4. Bar And Scope View – This area will visually display bar graphs of the sensor counts and LTA signals as configured for every channel. The decimal representation of the current values are displayed below each channel. The results may be viewed on the bars (by selecting the primary ’BARS’ tab) or the same data stream can be plotted as lines over time on a secondary scope view (by selecting the “SCOPE” tab). The ’Counts’ value represents the filtered signal input from the device’s sensors. The ’LTA’ is the long term average of the counts and acts as a slow adjusting baseline used as a reference to detect any quick deviation in Counts. The channel’s Counts and LTA line plots can be selected or deselected for display to make the scope view less cluttered. Adjusting the number of points on the x-axis requires that one presses the ’RESET X AXIS’ to apply/update the scope view. For scope navigational control explanations please click on the ’HELP’ button.
   

5. Sliders – If sliders are configured, the coordinate output of each will be represented graphically by the sliding visual element together with the decimal value displayed underneath. Sliders are required to be set up correctly to achieve the desired coordinate range and resolution outputs.

6. Events Flags Section – provides a dashboard overview of various events that are triggered. Individual blocks will light up for event occurrences or trigger activation states and a text log of specific event selections can also be evaluated in a event log (timestamped text) terminal.
   > Events
   • System flags 0
   ∗ ATI active: Active when ATI routine execution is busy.
   ∗ ATI error: When the ATI routine encountered an error on any of the channels.
   ∗ Reset: Active at power-on or when a reset have occurred (without acknowledgement through ’ACK RESET’).
   ∗ Normal power update: Active when in ULP and a single normal power update cycle is executed to process the UI and update filtered values.
   ∗ Global halt: Active when any channel, with global halt setting enabled, is halted.
   • Current power mode:
   ∗ Shows the current power mode state in which the device is currently operating.
   • System flags 1
   ∗ Prox event: Shows any channel’s prox state change.
   ∗ Touch event: Shows any channel’s touch state change.
   • System flag 2
   ∗ ATI event. Active when an ATI execution is initiated or completed.
   ∗ Power event. Active when a power mode switch occurred.
   ∗ Slider 0/1 event. Active when any slider related event occurred.
   • Slider 0/1 status
   ∗ Busy flag. Active when a slider gesture is active or in progress.
   ∗ Gesture event. Active when a valid gesture event has occurred.
   ∗ Tap event. Active when a tap gesture occurred.
   ∗ Swipe event. Active when a swipe gesture occurred.
   ∗ Flick event. Active when a flick gesture occurred.
   ∗ Negative flag. Active when a swipe or flick gesture occurred in the negative (decreasing coordinate) direction.

Application Example

This section will use the IQS7222A EV-kit hardware (AZP1195) as an example application. The schematic and electrode layout of the IQS7222A EV-kit is provided in Figure 4.1 and 4.2. The reader should load the predefined configuration settings as discussed in 2.6.

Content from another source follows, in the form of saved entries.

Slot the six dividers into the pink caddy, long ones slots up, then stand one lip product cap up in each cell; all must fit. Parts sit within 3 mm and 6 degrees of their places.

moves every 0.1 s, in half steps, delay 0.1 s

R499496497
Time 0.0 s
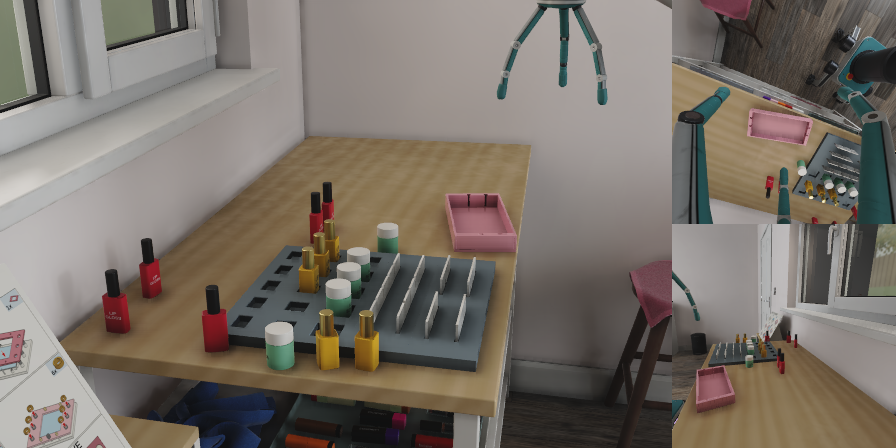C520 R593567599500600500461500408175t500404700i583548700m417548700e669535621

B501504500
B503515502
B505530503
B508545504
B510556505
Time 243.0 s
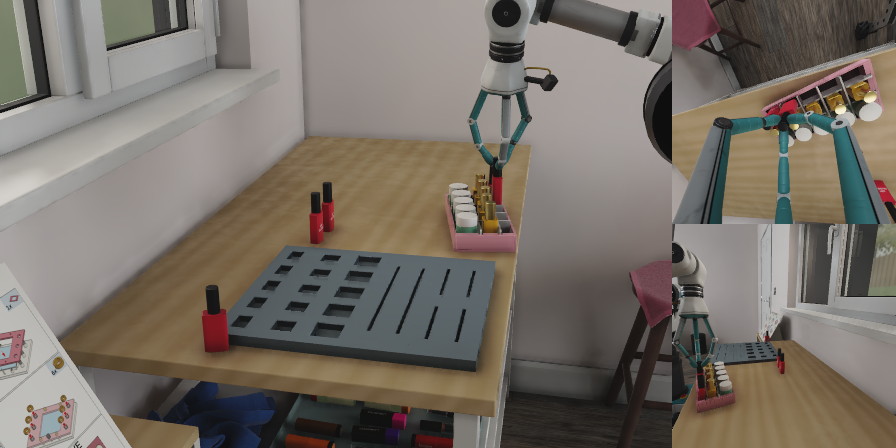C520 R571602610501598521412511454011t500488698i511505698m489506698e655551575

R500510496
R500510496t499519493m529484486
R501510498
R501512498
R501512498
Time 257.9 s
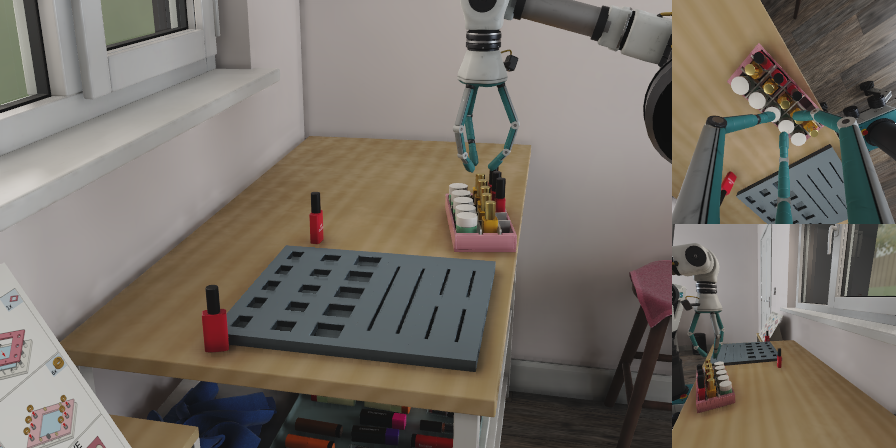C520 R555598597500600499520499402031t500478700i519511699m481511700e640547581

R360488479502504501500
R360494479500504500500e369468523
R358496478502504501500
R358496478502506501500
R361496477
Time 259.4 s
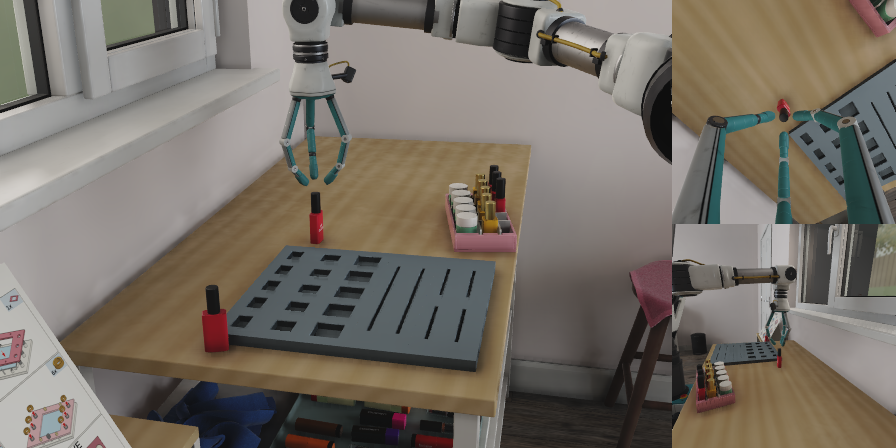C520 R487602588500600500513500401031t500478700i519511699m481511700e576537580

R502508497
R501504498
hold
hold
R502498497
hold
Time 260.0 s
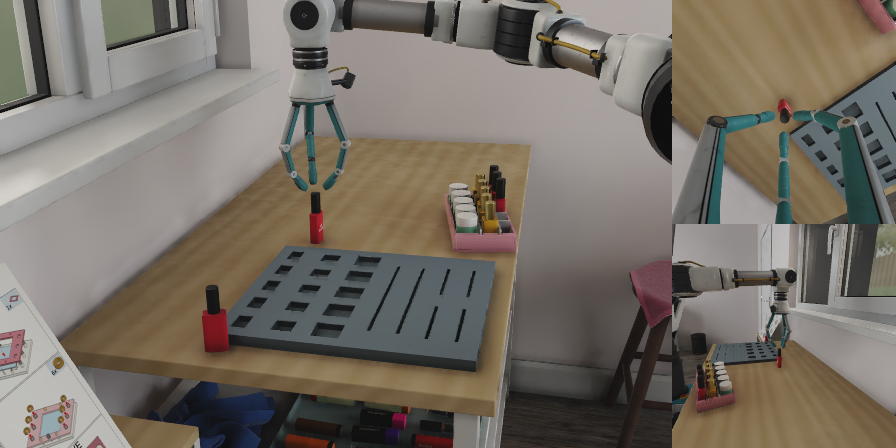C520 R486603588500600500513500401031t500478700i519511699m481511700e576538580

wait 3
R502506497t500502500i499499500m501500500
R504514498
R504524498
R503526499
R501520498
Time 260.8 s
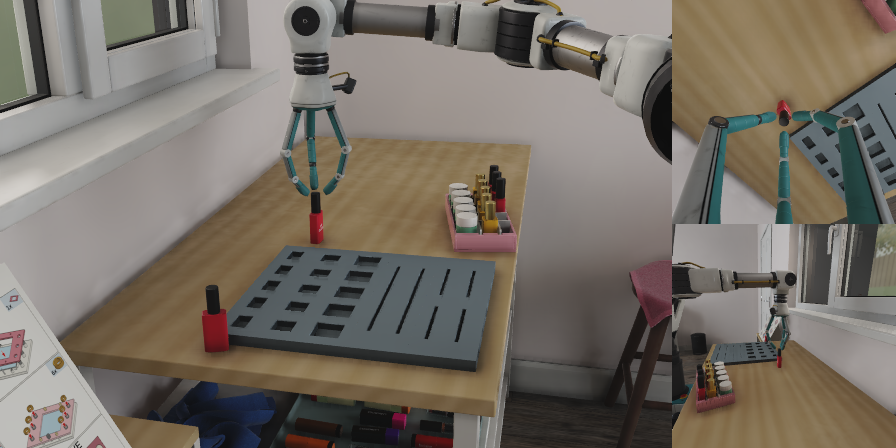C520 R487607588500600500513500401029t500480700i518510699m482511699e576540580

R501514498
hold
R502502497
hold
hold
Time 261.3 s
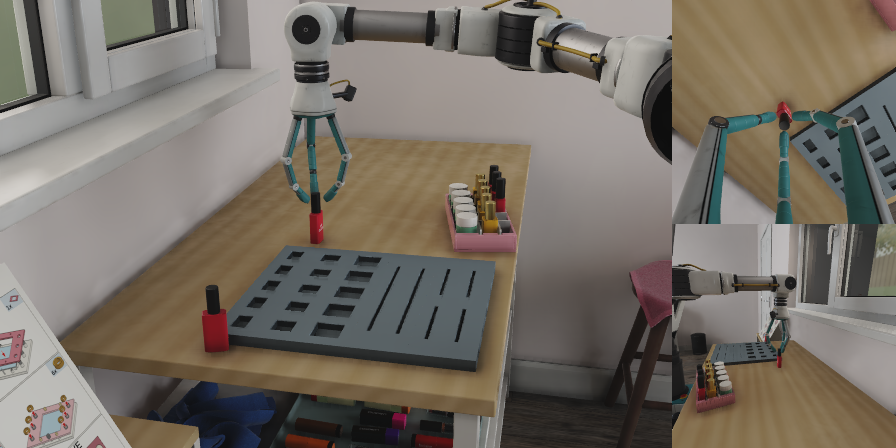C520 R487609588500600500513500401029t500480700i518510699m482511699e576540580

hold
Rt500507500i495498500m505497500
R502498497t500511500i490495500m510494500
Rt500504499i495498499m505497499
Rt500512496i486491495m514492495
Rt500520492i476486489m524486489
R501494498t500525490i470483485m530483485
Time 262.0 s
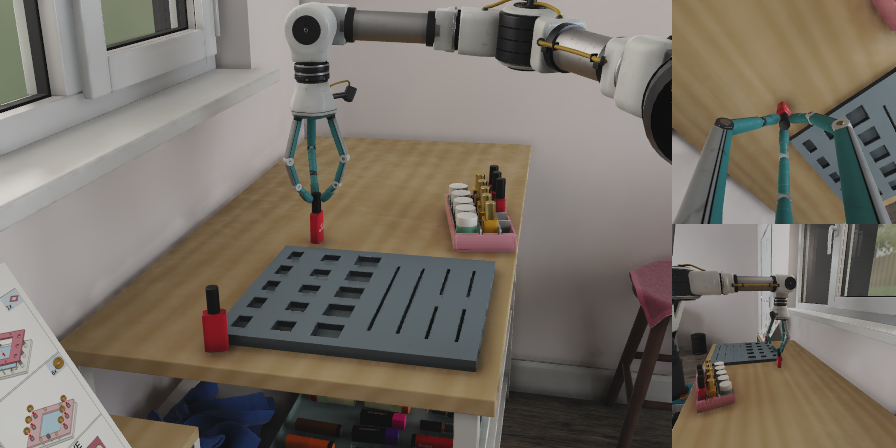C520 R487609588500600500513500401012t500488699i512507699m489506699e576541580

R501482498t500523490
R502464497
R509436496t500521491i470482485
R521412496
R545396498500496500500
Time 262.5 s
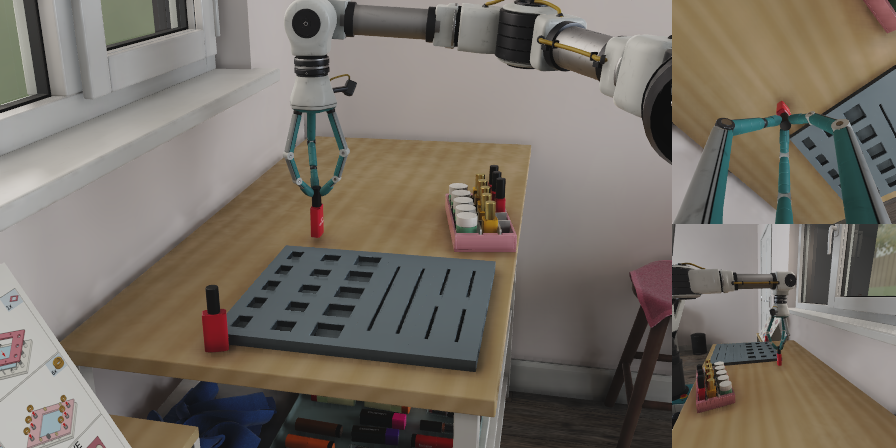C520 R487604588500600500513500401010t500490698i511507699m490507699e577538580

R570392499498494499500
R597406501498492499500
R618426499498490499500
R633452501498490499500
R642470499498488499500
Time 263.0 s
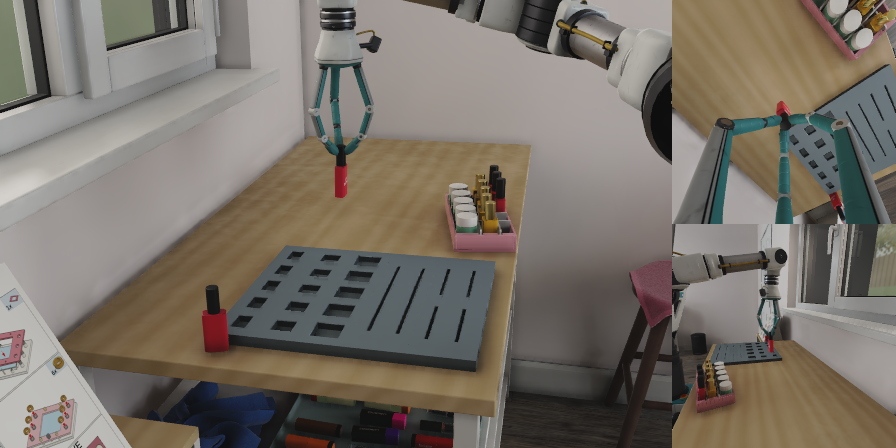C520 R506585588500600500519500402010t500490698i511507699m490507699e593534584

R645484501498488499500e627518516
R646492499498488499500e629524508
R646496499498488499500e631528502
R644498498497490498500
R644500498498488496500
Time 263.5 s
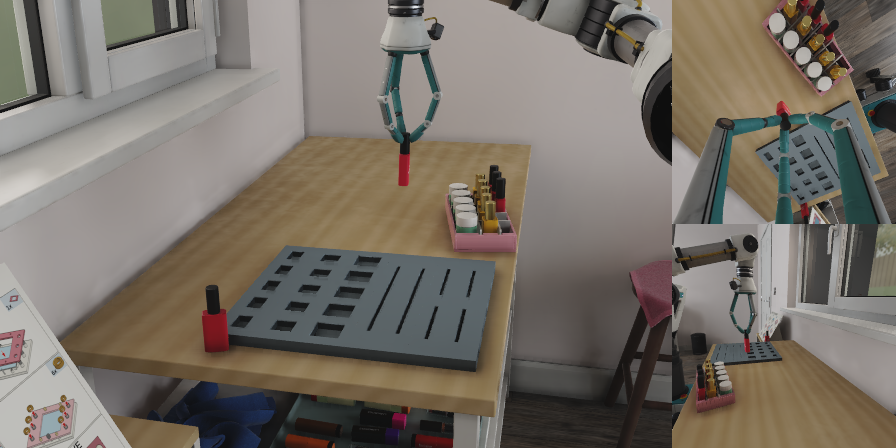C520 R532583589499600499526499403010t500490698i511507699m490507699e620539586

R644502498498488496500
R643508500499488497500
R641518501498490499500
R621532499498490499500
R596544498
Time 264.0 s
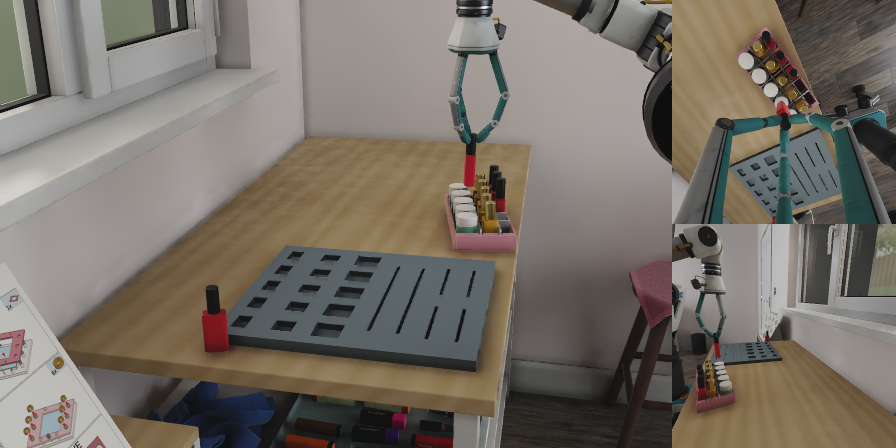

After loading the settings, Figures 4.3 and 4.4 show the enabled channels used and their Counts and LTA bars visible in the bar chart. Note the relation to the hardware layout. Hall-effect uses channels 10 and 11 and is converted internally on the IC.

Step 1: Cycle Setup

The device uses cycles (or time slots) to convert channels in pairs of two. This comes inherently from the dual ProxFusion sensor engine design on the IQS7222A. Engines can operate in parallel but need to be set up for the same sensing technology (or PXS mode) for a cycle. Channels 0 – 4 (utilising available receiver pins CRX0 – 3) are converted by the first engine, while channels 5 – 9 (utilising available receiver pins CRX4 – 7) are converted by the second engine.

In this example Cycle 0 will only convert CH0 set up in mutual-inductive mode. As shown on the EVkit schematics, the resonant tank connected to the large circular coil is driven by TX1 and measured using CRX0. The TX1 is selected for channel 0 transmitter purpose in Figure 4.5 below. The CRX0 selection is made on the CH0 Settings tab as shown in Figure 4.7 for receiver purpose.

Channel 5 is not enabled (in Channel setup) and will thus not be executed in this cycle. For the inductive application of CH0 and the electrode hardware design, this specific cycle is configured to transmit (drive the selected TX pin: CTX1) at the device FOSC frequency while grounding the other inactive (unused or unticked CRX pins) in this cycle/time-slot.

Cycle 1 will be converted afterwards and the engines are set up for self- capacitive conversions where both CH1 and CH6 will be sense simultaneously on CRX2 and CRX6 pins respectively. As shown on the EV-kit schematics, CRX2 and CRX6 are connected to two of the slider electrodes. This cycle is set up to transmit and receive at the standard 500kHz conversion frequency configured in the drop-down box.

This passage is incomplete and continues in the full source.